William MacDonald coloca assim a questão: "Elias foi levado ao céu em algum momento durante o reinado de Jeosafá (2 Rs 2:11). Considerando que Jeorão reinou com seu pai por cerca de cinco anos, Elias poderia estar vivo quando essa mensagem foi entregue. Ou o profeta poderia ter escrito a carta por divina instrução e a entregado a Eliseu para que a entregasse no momento apropriado".

Portanto, partindo do princípio de que a Palavra de Deus declara com todas as letras que ocorreu a ascensão de Elias ao céu (um fato, portanto inquestionável), só posso deduzir que:

1. A ordem dos eventos nem sempre é cronológica nos livros de Reis e Crônicas (há vários estudos sobre isso na Internet, portanto não há necessidade de me deter nisso aqui).

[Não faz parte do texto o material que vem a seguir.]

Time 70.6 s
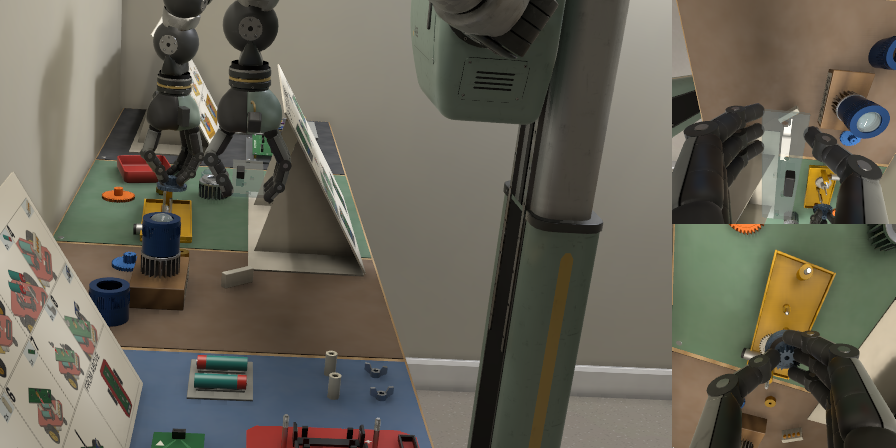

Portanto (conforme explica William MacDonald) Elias poderia estar por aqui quando a carta foi entregue.

2. Elias recebeu a revelação antes de ser arrebatado e deixou-a em carta para ser entregue apenas para a pessoa e no momento devido. Não me lembro se existe algum caso assim nas Escrituras, mas é perfeitamente normal pessoas deixarem testamentos com mensagens que só podem ser abertas em uma determinada data.